= Fraud & e-Crime Investigation Services =

The Fraud & e-Crime Investigation Services is a division within the Operations Support Command of Tasmania Police which commenced operations on 1 September 2010.

The unit is based in Hobart and provides statewide support for the investigation of fraud and e-crime (computer crime) complaints. As well as direct support to current investigations, the unit provides support in the areas of training, intelligence, liaison, policy and legislative review. In the southern region the unit conducts all fraud and e-crime investigations, as opposed to supporting investigations conducted by the Criminal Investigation Branches in the Northern and Western Districts.

==Structure and staffing==
The Hobart-based unit is headed by a detective senior sergeant and consists of two main teams: Investigations and Computer Forensics.
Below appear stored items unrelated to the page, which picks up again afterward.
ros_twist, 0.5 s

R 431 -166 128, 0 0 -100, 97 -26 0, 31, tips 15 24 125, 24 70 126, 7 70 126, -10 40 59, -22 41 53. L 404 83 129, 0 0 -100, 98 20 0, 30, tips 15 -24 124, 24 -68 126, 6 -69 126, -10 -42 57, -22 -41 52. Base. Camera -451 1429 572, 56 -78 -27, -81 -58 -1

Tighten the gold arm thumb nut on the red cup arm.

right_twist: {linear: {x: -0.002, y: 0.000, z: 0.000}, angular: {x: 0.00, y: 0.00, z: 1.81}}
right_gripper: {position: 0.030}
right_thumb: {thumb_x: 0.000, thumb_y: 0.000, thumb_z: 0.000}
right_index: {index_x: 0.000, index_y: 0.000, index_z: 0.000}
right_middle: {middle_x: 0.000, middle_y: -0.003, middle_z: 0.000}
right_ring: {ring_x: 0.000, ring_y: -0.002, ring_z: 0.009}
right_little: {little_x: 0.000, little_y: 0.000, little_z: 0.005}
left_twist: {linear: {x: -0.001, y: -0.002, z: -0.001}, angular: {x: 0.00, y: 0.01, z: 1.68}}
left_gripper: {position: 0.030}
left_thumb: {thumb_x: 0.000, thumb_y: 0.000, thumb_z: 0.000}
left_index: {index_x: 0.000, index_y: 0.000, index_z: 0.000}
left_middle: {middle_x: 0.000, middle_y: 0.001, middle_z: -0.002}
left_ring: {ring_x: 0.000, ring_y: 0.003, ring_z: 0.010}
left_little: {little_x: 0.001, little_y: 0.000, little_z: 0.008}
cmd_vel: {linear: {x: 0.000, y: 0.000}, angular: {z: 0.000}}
A detective constable, not attached to either of these teams, provides support to the officer-in-charge with the training, intelligence, liaison, policy and legislative review functions.

In addition to the Hobart-based members, there are nominated fraud and e-crime investigators within the Criminal Investigation Branches of the Northern and Western Districts.

===Investigations===
The investigations team is headed by a detective sergeant and staffed by four detective constables. The team is responsible for all fraud and e-crime investigations in the southern region of the state and provides support to investigations conducted in the Northern and Western Districts.

===Computer forensics===
The computer forensics team provides computer and mobile telephone forensics support to all members of Tasmania Police. The team was previously attached to the Forensic Services Division, but moved to the new unit due to the overlap between computer forensics and e-crime investigations.